Figure 6. Results of using a linear regression model on the training data and predicting 500 days into the future. There are periods of significant deviation as well as an apparent phase shift (the peaks and valleys seem shifted from the target data).
Figure 7 shows some results using deepnet. It is evident even at this stage we have improved on the predictive power by using the neural network vs. linear regression.
Figure 7. Baseline convergence with a simple network having one hidden layer with 5 neurons, an initial learning rate of 0.5 and a learning rate decay of 0.999986.
At the top of figure 7 is the resulting prediction for future dates overlaid on the actual (calculated using the same functions as before, projected into the future). It is evident that the network learns major features of the time series behavior, as well as that it learns some of the noise.
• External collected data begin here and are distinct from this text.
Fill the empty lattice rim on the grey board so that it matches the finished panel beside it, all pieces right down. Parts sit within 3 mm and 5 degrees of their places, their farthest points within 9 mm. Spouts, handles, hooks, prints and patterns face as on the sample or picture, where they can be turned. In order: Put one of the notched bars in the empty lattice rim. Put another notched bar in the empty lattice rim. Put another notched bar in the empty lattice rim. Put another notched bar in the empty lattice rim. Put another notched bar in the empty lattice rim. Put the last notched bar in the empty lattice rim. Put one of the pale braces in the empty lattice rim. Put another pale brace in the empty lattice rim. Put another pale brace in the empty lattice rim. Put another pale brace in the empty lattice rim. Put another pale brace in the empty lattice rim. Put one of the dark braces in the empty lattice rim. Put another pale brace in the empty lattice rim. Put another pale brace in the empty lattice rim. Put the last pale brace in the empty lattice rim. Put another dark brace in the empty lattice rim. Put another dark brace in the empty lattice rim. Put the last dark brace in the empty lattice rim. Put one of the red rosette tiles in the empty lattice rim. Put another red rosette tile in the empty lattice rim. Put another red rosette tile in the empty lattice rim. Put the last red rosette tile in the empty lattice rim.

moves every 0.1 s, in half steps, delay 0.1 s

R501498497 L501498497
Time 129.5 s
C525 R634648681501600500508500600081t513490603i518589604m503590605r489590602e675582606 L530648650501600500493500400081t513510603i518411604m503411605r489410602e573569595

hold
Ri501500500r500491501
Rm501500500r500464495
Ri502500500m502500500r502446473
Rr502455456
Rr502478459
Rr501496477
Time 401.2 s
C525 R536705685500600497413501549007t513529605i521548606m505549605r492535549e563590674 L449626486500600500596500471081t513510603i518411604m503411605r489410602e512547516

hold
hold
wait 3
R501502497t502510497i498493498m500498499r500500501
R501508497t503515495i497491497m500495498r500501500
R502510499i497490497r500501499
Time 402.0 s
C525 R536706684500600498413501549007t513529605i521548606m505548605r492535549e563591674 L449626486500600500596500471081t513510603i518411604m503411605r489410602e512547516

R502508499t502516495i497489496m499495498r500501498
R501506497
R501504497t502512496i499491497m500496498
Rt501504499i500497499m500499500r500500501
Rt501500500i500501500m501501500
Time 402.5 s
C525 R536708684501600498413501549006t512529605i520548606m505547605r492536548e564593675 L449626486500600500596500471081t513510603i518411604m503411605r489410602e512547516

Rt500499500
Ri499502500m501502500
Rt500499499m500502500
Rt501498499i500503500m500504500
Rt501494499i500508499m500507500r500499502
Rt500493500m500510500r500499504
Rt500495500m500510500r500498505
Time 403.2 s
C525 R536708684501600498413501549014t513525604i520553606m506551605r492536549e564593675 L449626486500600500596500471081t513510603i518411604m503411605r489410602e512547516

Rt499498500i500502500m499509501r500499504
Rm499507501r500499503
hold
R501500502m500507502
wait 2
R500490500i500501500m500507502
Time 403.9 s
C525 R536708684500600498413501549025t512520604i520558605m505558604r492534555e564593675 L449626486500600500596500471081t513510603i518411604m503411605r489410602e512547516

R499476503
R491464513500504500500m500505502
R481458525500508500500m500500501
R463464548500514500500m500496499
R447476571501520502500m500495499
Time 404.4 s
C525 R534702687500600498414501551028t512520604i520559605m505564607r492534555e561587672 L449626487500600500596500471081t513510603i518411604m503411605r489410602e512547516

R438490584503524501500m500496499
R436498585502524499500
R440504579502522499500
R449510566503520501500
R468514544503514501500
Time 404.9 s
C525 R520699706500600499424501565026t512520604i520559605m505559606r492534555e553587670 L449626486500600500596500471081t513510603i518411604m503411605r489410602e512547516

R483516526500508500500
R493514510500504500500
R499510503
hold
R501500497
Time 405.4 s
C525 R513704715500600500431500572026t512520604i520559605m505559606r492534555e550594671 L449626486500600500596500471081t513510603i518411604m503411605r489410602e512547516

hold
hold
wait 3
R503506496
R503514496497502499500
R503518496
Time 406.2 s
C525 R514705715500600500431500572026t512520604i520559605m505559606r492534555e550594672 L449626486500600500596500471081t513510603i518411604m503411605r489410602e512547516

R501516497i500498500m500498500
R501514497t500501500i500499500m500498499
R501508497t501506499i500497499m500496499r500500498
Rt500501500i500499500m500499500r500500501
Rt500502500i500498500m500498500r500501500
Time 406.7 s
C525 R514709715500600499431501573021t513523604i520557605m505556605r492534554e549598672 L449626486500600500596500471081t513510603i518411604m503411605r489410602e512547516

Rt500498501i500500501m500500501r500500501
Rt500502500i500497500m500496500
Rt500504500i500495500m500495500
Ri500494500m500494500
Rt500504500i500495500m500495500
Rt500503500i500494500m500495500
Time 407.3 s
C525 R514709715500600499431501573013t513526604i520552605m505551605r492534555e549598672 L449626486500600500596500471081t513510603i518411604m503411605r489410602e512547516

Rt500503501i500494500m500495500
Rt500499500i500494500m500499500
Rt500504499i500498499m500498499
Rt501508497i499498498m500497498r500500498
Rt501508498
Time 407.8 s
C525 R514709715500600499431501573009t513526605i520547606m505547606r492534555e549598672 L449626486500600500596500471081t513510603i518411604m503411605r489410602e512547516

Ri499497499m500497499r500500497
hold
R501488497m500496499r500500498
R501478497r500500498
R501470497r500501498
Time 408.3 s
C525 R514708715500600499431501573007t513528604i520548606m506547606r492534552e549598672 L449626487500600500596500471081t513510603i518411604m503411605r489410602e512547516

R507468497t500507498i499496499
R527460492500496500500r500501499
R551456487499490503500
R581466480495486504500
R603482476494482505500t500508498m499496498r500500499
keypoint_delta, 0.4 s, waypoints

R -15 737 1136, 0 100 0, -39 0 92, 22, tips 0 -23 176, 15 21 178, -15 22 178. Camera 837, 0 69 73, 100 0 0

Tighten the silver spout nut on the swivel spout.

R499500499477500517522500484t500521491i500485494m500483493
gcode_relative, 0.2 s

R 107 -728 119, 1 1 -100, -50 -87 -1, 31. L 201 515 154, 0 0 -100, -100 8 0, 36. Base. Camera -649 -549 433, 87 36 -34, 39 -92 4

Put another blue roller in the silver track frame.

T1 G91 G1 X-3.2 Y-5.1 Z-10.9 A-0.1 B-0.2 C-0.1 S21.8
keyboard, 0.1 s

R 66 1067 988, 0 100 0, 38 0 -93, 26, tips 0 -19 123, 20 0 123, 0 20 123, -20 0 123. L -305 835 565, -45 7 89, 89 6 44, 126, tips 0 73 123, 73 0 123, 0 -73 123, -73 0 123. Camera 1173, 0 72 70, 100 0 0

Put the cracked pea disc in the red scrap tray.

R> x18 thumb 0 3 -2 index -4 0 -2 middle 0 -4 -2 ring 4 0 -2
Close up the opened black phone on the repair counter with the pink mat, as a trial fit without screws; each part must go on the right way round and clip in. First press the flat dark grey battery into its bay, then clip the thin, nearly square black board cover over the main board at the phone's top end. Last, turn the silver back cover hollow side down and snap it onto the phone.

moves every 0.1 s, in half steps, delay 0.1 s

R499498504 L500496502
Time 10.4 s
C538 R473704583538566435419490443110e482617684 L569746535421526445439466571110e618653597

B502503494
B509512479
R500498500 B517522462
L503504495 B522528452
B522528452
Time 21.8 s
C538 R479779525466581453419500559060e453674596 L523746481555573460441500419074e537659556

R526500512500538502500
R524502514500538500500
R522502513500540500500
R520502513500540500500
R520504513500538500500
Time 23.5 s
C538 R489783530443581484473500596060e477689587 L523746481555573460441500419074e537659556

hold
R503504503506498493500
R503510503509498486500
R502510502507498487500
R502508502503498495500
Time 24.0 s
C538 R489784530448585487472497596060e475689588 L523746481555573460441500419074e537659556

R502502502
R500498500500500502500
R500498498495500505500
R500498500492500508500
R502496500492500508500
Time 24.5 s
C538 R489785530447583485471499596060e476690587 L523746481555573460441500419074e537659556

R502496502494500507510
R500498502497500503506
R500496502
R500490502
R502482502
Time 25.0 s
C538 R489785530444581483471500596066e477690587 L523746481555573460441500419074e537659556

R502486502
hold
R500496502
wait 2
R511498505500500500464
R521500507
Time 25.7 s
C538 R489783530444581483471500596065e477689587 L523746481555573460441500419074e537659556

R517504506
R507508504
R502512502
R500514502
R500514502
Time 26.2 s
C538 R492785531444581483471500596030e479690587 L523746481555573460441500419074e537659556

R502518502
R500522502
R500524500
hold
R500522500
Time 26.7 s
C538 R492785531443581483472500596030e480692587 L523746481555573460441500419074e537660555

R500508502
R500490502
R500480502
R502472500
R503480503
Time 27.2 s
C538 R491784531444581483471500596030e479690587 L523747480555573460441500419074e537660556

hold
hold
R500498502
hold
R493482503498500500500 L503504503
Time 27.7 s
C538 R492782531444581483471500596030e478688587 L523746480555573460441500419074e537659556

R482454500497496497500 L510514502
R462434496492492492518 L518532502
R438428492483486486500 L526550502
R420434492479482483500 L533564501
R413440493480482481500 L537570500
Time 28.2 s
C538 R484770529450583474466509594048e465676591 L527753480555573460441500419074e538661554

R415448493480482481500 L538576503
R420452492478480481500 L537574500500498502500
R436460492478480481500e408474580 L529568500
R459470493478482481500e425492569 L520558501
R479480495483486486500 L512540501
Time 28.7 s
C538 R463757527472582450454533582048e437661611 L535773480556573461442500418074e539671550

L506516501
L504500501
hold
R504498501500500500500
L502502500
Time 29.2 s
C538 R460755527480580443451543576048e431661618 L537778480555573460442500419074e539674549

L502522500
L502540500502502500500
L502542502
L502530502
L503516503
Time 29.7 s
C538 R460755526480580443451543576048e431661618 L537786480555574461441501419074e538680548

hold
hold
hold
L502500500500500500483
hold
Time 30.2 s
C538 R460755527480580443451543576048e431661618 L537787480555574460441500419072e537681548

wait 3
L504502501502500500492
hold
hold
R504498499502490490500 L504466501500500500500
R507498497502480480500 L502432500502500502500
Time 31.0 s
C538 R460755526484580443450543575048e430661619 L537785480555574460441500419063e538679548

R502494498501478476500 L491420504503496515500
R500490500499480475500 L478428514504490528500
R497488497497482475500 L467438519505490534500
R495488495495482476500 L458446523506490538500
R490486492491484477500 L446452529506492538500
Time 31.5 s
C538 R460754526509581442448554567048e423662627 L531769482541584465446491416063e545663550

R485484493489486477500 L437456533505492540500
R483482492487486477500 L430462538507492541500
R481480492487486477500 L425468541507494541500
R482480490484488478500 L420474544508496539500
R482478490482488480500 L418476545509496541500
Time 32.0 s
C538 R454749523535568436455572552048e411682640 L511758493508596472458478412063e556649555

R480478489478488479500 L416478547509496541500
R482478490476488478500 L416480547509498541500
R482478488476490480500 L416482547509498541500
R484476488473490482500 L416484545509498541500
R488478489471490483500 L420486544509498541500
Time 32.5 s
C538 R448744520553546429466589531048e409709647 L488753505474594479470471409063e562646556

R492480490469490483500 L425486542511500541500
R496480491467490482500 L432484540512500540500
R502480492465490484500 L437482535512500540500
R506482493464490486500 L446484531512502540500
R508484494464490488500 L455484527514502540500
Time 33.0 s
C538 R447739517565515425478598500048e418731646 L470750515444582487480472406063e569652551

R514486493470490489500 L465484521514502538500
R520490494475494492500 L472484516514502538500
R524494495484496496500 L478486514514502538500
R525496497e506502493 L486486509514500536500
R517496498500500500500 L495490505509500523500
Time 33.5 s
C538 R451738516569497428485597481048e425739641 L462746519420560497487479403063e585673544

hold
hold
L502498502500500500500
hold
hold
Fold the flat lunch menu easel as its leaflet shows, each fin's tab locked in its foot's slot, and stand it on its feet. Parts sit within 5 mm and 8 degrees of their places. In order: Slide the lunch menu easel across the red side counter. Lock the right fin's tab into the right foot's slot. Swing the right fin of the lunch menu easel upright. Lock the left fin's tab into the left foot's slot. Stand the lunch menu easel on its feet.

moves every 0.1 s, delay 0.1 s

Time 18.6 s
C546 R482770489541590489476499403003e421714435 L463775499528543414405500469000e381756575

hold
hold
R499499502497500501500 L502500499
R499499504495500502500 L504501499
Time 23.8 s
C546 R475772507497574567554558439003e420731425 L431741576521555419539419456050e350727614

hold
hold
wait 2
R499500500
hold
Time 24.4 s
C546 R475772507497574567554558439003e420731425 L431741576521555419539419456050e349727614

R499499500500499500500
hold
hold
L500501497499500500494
In the lower portion of figure 7, on the left is the raw error function reported by the algorithm vs. iterations; on the right is the resulting RMSE on the test data (the times > 500). It can be seen that there are some anomalies in the convergence where the error function increases; these are due to the complex hypersurface the algorithm is navigating. In terms of the RMSE, the behavior is more monotonic, but with these starting parameters, the prediction initially gets worse before declining monotonically. This could be taken to indicate less than ideal hyperparameters (learning rate 0.5 and decay 0.999986).
If we explore the learning rate and decay space in more detail, we see the behaviors shown in figure 8.
Figure 8. Behavior of deepnet convergence as a function of initial learning rate, decay, and iterations. The curves are mean log trends across the learning rates in each group.
Here we can see the sensitivity of the solution to parameter choices. In particular, although in most cases the convergence is smoothly downward in error function, in the upper left series we can see that an unfortunate choice of initial learning rate and decay can result in non-convergence. Although small, the two upper charts also show that there may be an optimum in decay in some cases. Keep in mind that with hundreds of thousands of iterations, even the decay of 0.99999 is very significant compared to no decay.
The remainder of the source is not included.